クロック、データ コンバータ、アンプに電力を供給する場合、従来の構成では、図1に示すように最初の段でDC/DCコンバータ (またはモジュール) を使用し、その後段にLDO(低ドロップアウト) レギュレータ、さらにその後段にフェライト ビーズ フィルタを配置します。LDOの例は、TPS7A94、TPS7A82、TPS7A84、TPS7A52、TPS7A53、TPS7A54 などです。この設計アプローチで、電源から負荷に伝わるノイズとリップルの両方を最小化でき、負荷がおおむね2A以下の場合は適切に動作します。ただし、負荷が大きくなるほど、LDOで生じる電力損失が原因で、効率と放熱管理に課題が生じます。たとえば、標準的なアナログ フロント エンド アプリケーションでは、ポスト (後段) レギュレーション LDO により電力損失が1.5W増加する可能性があります。設計のために低ノイズで効率の良い方法を探している方々もいるでしょうが、他の選択肢があるかもしれません。

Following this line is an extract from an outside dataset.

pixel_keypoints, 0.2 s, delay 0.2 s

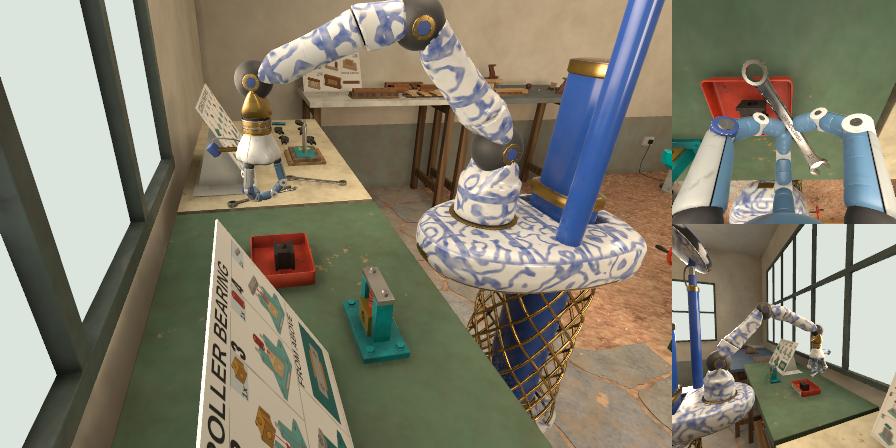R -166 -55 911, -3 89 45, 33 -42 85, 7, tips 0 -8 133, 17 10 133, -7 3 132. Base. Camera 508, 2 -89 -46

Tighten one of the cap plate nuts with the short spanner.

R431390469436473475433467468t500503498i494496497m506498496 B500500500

図1:DC/DCコンバータ、LDO、フェライト ビーズ フィルタを使用する標準的な低ノイズ アーキテクチャ
LDOの代わりに低ノイズの降圧コンバータまたは降圧モジュールを採用
電力損失を管理する 方法の1つは、LDOで生じるドロップアウト (電圧降下) を最小化することです。ただし、このアプローチは、ノイズ特性に悪影響を及ぼすことになります。加えて、より多くの電流を供給できるLDOは通常、より大型であり、設計のフットプリントやコストの増加につながります。低ノイズを確保すると同時に電力損失を制御する、より効果的な方法は、図2に示すようにLDOを電源設計から全面的に排除し、低ノイズのDC/DC降圧コンバータまたは降圧モジュールを使用することです。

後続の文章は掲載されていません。